Dün Okan Üniversitesi tarafından Lozan’ı anmak amacıyla düzenlenen toplantılar dizisinde yapacağım konuşma için eski yazdıklarımı ve okuduklarımı karıştırırken bir zamanlar ne kadar çok coğrafyadan ve jeopolitikten bahsettiğimizi fark ettim. Çok değil bundan 20 küsur yıl önce bizim alanda Türkiye denince insanların aklına sadece coğrafyası gelirdi.
Türkiye yakın zamana kadar da Sovyet yayılmacılığının önündeki engel olarak görülürdü. Bu sayede Türkiye’yi yönetenler ülkenin çıkarlarını korurlar, o çıkarları ihlal ya da gözardı edebilecek “büyük” devletlerle pazarlık ederlerdi. Ellerindeki en önemli koz da Boğazlardı. Yoğun insan hakları ihlallerinin olan, ekonomisi yerlerde sürünen bir ülkenin dünyaya siyasi anlamda satabilecek pek başka bir şeyi yoktu.
***
Aslında Türkiye, Boğazlardan kaynaklanan gücüyle son iki yüz küsur yıllık tarihi boyunca pek çok sorununu çözmeye ve yönetmeye çalışmış, hatta Boğazları kontrol etmesi sayesinde “imparatorluğunun” ömrünü uzatmıştı.

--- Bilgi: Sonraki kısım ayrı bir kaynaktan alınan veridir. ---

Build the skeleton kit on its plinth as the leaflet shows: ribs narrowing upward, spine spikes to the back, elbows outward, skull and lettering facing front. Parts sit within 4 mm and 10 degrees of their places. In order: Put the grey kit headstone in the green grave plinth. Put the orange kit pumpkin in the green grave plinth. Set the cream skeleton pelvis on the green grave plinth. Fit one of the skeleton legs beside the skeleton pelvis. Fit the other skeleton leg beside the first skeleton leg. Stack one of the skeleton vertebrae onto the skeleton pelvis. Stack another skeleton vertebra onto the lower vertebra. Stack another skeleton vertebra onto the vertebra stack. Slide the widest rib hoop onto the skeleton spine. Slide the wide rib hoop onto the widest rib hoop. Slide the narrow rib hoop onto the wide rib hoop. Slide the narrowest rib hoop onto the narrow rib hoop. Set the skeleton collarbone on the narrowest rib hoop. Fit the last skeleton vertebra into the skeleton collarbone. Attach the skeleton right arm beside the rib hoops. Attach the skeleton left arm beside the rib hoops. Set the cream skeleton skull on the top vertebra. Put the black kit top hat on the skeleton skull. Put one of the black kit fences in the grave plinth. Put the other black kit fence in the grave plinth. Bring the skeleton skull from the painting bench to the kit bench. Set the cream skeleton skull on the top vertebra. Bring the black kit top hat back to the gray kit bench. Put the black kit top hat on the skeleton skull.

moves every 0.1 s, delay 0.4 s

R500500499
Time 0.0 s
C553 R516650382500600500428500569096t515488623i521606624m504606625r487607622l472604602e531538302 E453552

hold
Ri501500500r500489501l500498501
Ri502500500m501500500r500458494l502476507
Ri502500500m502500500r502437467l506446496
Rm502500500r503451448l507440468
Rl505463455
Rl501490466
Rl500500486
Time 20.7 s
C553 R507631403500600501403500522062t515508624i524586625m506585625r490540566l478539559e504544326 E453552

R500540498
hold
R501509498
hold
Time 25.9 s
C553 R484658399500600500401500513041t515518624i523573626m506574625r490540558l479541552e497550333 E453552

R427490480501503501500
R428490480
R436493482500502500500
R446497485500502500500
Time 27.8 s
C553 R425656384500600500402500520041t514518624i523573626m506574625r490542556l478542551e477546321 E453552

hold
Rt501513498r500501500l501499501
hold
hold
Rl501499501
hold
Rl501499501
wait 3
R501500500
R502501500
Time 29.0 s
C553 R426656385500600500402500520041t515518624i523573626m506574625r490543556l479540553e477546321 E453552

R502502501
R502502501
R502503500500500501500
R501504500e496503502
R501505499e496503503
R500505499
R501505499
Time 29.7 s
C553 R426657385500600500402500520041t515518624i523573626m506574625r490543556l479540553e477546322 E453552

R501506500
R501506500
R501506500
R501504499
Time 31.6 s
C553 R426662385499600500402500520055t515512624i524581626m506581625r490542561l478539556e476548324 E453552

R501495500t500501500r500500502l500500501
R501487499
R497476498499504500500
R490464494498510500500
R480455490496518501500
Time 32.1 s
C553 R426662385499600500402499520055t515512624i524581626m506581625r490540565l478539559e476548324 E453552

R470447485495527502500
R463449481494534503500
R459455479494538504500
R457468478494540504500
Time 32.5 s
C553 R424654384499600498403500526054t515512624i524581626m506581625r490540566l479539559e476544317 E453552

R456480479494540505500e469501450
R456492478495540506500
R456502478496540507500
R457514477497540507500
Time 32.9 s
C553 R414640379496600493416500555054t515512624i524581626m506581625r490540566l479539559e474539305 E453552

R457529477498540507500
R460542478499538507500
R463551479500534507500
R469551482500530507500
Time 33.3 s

Bab-ı Ali 1798’de Napolyon’un Mısır seferinin etkilerini Boğazları sayesinde hafifletebilmişti. Yine Boğazlarda Ruslara verdiği ve vereceğini söylediği tavizler sayesinde Mehmet Ali’nin isyanını payitahtına ve saltanatına zarar vermeyecek bir çözüme ulaştırmayı başarmıştı.
Lozan Boğazlar Sözleşmesi ile iyice sınırlanan Boğazlar üstündeki egemenlik hakkı ancak 1936 yılında imzalanan Montreux Sözleşmesi ile yeniden kazanılmış, Sözleşme’nin savaş zamanında ve muhtemel savaş tehdidi sırasında Türkiye’ye tanıdığı haklarla Türkiye coğrafyasından kaynaklanan kozunu kullanabilmek imkanına kavuşmuştu.
1939’da Hatay’ın Türkiye’ye katılmasında, II. Dünya Savaşı sırasında Türkiye’nin kendini Almanya, Sovyetler ve İngiltere arasında bir yerlerde sürekli yeniden konumlandırmasında Boğazlar etkili olmuştu. Benzer şeyleri II. Dünya Savaşı sonrasında düştüğü yalnızlıktan çıkışı için de söylemek mümkün.
1946 başında ABD Türkiye’ye bakışını değiştirdiyse nedeni Soğuk Savaş’ın başlaması kadar İstanbul ve Çanakkale Boğazı ile Ege’nin kendileri açısından stratejik önemini kavramasıdır. Amerika’nın gönlü ve çıkarı Sovyetlerin Boğaz girişlerine üs kurmasına el vermemiştir.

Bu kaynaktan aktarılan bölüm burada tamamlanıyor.